Este trabalho apresenta um estudo de caso de demarcação do
perímetro de um destes Núcleos a partir da execução do Plano Diretor
Participativo 2005 – 2050 no município de Itaúna – M.G. e na Comunidade Rural de
Córrego do Soldado.
Palavras - chave: demarcação de perímetros urbanos e rurais,
planos diretores participativos.
ABSTRACT
Along the time, the economical and demographic growth can be
considered slow in most of the countries. Until the century XIX, the men were
essentially farmers. But, starting from the century XX, happened a demographic
transformation of multiple effects that started to be more relevant to the
changes economical, social, politics and cultural that were produced since the
beginning of the century XIX and ended for culminating in the denominated
Industrial Revolution. Starting from then, the agriculture changed; the trade
and the means of transportation had great growth. The cities multiplied and
started to be more important.
The division among the primary sections (agriculture and
livestock), secondary (industry) and tertiary (trade and services), increased in
world scale, and the population economically active, maid in the secondary
section, started to assume more importance in the workforce.
About 2,5 billion men and women live in the rural areas of the
whole planet, and 2 billion are farmers that cultivate about 1,5 billion
hectares, in other words, approximately 10% of the lands emerged. But the
distribution of the wealth that dispose those different groups doesn't
correspond to the distribution of the population. And this distribution of
wealth and resources are visible, mainly in the infrastructure absence offered
in the space that inhabits this population.
This situation if incorporate to the modification of the rural
ways (rural atmospheres) during the century XX and beginning of this century,
which hindered classification in rural front to the urban in a lot recognized
until then, it puts the discussion need of how to demarcate the perimeters of
the urban thirsts and of the rural space of the municipal districts.
With the defined obligatory implantation for the Ministry of the
Cities, of the Master plans for the cities with more than 20.000 inhabitants or
that are part of Metropolitan Areas to October of 2006, this discussion won
space among the urban planners.
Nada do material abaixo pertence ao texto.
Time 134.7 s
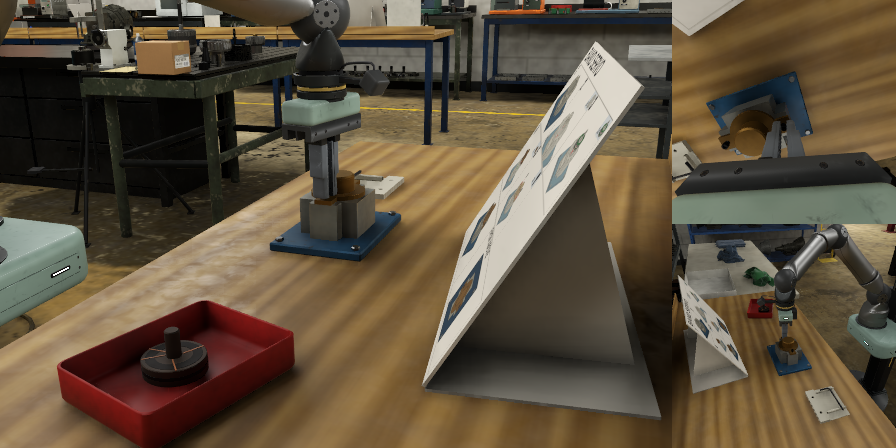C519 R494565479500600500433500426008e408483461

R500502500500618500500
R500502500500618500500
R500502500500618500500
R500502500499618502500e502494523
Due to the diagnosed reality and of the longings
put by the population appears, as solution, a new dimension of zoning of the
rural areas - the Isolated Urban Nuclei.
This work presents a study of case of demarcation of the perimeter
of one of these Nuclei starting from the execution of the Master plan 2005 -
2050 in the municipal district of Itaúna - M.G. and in the Rural Community known
as Córrego do Soldado.
key words: demarcation of urban and rural perimeters, master
plans.
- INTRODUÇÃO
Podem ser consideradas como várias e evidentes as dificuldades
conceituais e metodológicas pelas quais, há bastante tempo, os planejadores
urbanos, formuladores de políticas públicas, demógrafos e pesquisadores de
diversas áreas do conhecimento enfrentam para formular definições do que é rural
e urbano no Brasil. Aspectos como as configurações econômicas ligadas,
principalmente, às atividades que se desenvolvem em cada local, e também
sócio-espaciais são relevantes na definição de recortes espaciais mais próximos
da configuração do espaço rural e urbano no Brasil.
Segundo REIS, a partir da década de 1980, ocorreram mudanças que podem ser
consideradas significativas no meio rural brasileiro, estas mudanças incluem um
espaço rural multifuncional definido por uma maior diversificação econômica e
novas formas de produção e subsistência. “A expansão do tecido urbano sobre as
áreas rurais e o crescimento do número de pessoas ocupadas em atividades
consideradas até então como exclusivamente urbanas, indicam a existência de um
novo paradigma sócio-espacial no Brasil”. (REIS, 2006,
p.1).
Este
trabalho busca uma reflexão sobre relações entre sítio,
espaço construído, espaço vivenciado e estruturação administrativa formal na
demarcação dos perímetros das comunidades rurais que ocorreram a partir dos
processos de execução e implementação dos Planos Diretores Participativos,
ocorridos até 2006 nas cidades com mais de 20.000 habitantes ou que façam parte
de Regiões Metropolitanas. Este processo tornou-se um vasto campo de observação
de fenômenos que antecedem à demarcação de perímetros das macrozonas municipais
constituídas pela macrozona urbana e macrozona
rural.
A observação das realidades e das dinâmicas sócio-espaciais e
econômicas que se configuram nas comunidades até então classificadas como rurais
nos municípios, acaba por demonstrar que se deve repensar esta classificação.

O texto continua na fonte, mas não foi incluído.